CDC’s Public Health Emergency Preparedness (PHEP) Program is comprised of several subprograms, among which are the PHEP cooperative agreement program and CDC Preparedness and Response Capability. PHEP cooperative agreements assist public health departments respond to numerous public health threats, such as infectious diseases; natural disasters; and biological, chemical, and radiological events. Through both real funding decreases and inflation, funding for the PHEP Program has been reduced 48% since FY2003.

a. What level of funding is advisable for PHEP? Are there specific program components that should be prioritized for increases?

BCHC supports $1 billion for the PHEP program, the level at which the program was originally authorized. The continuous barrage of wide-scale public health emergencies, the COVID-19 pandemic being just one, demonstrate the need to invest in PHEP to rebuild and bolster our country’s public health preparedness and response capabilities. Our systems are stretched to the brink and will need increased and stable base funding for years to rebuild and improve. Further, it is imperative these dollars reach the local level in those communities that are not directly funded. Congress should require CDC to provide a state-by-state report annually showing how much federal emergency preparedness funding, including COVID-19 response funding, is reaching the local level via state health departments.

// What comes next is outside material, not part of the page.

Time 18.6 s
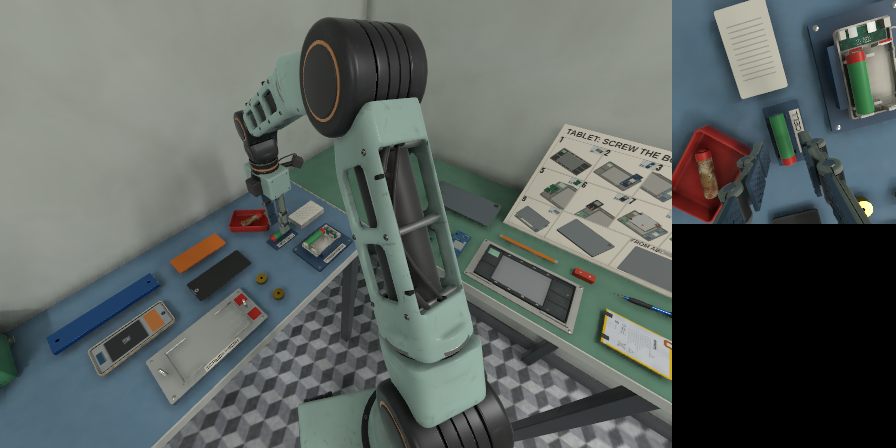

b. What additional activities would this increased funding permit CDC and State, territory, and local grantees to pursue? c. How might a revitalization of PHEP enable the United States to better respond to public health threats and emergencies?

Additional funding for PHEP on a consistent basis will allow health departments to hire more staff, exercise more frequently, and cross train non-preparedness health department staff. This will also increase the capacity of health departments to be better prepared for everyday emergencies. The number of emergencies that health departments must respond to are only increasing.

Social determinants of health are another key driver of healthcare spending. Individual behavior and social and environmental factors are estimated to account for 60% of health care costs. To what extent do federal health programs already account for and address social determinants of health?

All Americans should have the opportunity to make the choices that allow them to live a long, healthy life regardless of their income, education, race, or ethnic background. We need to stop thinking of health as something we get in hospitals and doctors’ offices, but instead as something that starts in our families, in our schools and workplaces, on our playgrounds and parks, and in the air we breathe and the water we drink.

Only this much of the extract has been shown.